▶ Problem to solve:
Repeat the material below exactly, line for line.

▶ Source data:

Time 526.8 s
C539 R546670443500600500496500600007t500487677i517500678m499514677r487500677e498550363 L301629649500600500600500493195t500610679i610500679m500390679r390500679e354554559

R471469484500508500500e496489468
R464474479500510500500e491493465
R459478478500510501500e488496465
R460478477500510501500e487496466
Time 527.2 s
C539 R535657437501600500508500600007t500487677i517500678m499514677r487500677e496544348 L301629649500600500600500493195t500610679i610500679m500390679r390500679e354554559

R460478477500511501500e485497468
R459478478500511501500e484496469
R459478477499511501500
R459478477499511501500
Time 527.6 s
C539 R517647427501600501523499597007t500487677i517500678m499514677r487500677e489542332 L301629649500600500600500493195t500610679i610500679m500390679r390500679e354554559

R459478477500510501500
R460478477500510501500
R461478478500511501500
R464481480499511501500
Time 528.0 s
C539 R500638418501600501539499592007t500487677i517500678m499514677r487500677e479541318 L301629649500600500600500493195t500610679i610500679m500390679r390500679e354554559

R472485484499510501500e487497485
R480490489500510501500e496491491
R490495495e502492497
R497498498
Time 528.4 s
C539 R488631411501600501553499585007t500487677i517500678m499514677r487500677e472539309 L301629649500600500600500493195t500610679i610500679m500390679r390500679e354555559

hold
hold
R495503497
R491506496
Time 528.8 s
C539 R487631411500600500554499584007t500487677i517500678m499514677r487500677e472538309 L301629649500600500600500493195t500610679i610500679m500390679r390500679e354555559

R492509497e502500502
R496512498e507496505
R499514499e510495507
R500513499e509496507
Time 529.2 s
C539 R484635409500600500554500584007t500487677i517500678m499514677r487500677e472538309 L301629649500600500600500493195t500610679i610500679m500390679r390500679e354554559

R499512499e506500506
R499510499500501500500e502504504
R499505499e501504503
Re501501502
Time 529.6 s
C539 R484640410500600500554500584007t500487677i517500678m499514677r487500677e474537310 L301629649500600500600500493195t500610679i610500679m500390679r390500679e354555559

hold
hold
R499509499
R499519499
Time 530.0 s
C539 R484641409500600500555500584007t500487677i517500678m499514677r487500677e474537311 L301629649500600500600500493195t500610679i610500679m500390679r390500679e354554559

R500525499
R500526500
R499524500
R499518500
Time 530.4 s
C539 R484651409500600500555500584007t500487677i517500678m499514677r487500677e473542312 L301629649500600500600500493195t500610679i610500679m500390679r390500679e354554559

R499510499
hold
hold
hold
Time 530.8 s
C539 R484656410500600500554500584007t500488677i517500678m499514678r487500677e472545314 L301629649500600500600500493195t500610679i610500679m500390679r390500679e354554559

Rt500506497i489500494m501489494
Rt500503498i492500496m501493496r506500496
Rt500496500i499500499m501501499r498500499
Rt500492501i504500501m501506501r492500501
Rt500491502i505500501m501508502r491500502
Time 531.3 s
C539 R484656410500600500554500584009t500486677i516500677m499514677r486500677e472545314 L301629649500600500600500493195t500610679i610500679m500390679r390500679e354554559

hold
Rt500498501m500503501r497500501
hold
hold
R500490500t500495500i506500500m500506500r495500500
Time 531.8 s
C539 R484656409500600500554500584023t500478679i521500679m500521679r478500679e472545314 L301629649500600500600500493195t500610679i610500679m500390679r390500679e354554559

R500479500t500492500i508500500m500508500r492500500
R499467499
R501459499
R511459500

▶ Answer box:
Time 526.8 s
C539 R546670443500600500496500600007t500487677i517500678m499514677r487500677e498550363 L301629649500600500600500493195t500610679i610500679m500390679r390500679e354554559

R471469484500508500500e496489468
R464474479500510500500e491493465
R459478478500510501500e488496465
R460478477500510501500e487496466
Time 527.2 s
C539 R535657437501600500508500600007t500487677i517500678m499514677r487500677e496544348 L301629649500600500600500493195t500610679i610500679m500390679r390500679e354554559

R460478477500511501500e485497468
R459478478500511501500e484496469
R459478477499511501500
R459478477499511501500
Time 527.6 s
C539 R517647427501600501523499597007t500487677i517500678m499514677r487500677e489542332 L301629649500600500600500493195t500610679i610500679m500390679r390500679e354554559

R459478477500510501500
R460478477500510501500
R461478478500511501500
R464481480499511501500
Time 528.0 s
C539 R500638418501600501539499592007t500487677i517500678m499514677r487500677e479541318 L301629649500600500600500493195t500610679i610500679m500390679r390500679e354554559

R472485484499510501500e487497485
R480490489500510501500e496491491
R490495495e502492497
R497498498
Time 528.4 s
C539 R488631411501600501553499585007t500487677i517500678m499514677r487500677e472539309 L301629649500600500600500493195t500610679i610500679m500390679r390500679e354555559

hold
hold
R495503497
R491506496
Time 528.8 s
C539 R487631411500600500554499584007t500487677i517500678m499514677r487500677e472538309 L301629649500600500600500493195t500610679i610500679m500390679r390500679e354555559

R492509497e502500502
R496512498e507496505
R499514499e510495507
R500513499e509496507
Time 529.2 s
C539 R484635409500600500554500584007t500487677i517500678m499514677r487500677e472538309 L301629649500600500600500493195t500610679i610500679m500390679r390500679e354554559

R499512499e506500506
R499510499500501500500e502504504
R499505499e501504503
Re501501502
Time 529.6 s
C539 R484640410500600500554500584007t500487677i517500678m499514677r487500677e474537310 L301629649500600500600500493195t500610679i610500679m500390679r390500679e354555559

hold
hold
R499509499
R499519499
Time 530.0 s
C539 R484641409500600500555500584007t500487677i517500678m499514677r487500677e474537311 L301629649500600500600500493195t500610679i610500679m500390679r390500679e354554559

R500525499
R500526500
R499524500
R499518500
Time 530.4 s
C539 R484651409500600500555500584007t500487677i517500678m499514677r487500677e473542312 L301629649500600500600500493195t500610679i610500679m500390679r390500679e354554559

R499510499
hold
hold
hold
Time 530.8 s
C539 R484656410500600500554500584007t500488677i517500678m499514678r487500677e472545314 L301629649500600500600500493195t500610679i610500679m500390679r390500679e354554559

Rt500506497i489500494m501489494
Rt500503498i492500496m501493496r506500496
Rt500496500i499500499m501501499r498500499
Rt500492501i504500501m501506501r492500501
Rt500491502i505500501m501508502r491500502
Time 531.3 s
C539 R484656410500600500554500584009t500486677i516500677m499514677r486500677e472545314 L301629649500600500600500493195t500610679i610500679m500390679r390500679e354554559

hold
Rt500498501m500503501r497500501
hold
hold
R500490500t500495500i506500500m500506500r495500500
Time 531.8 s
C539 R484656409500600500554500584023t500478679i521500679m500521679r478500679e472545314 L301629649500600500600500493195t500610679i610500679m500390679r390500679e354554559

R500479500t500492500i508500500m500508500r492500500
R499467499
R501459499
R511459500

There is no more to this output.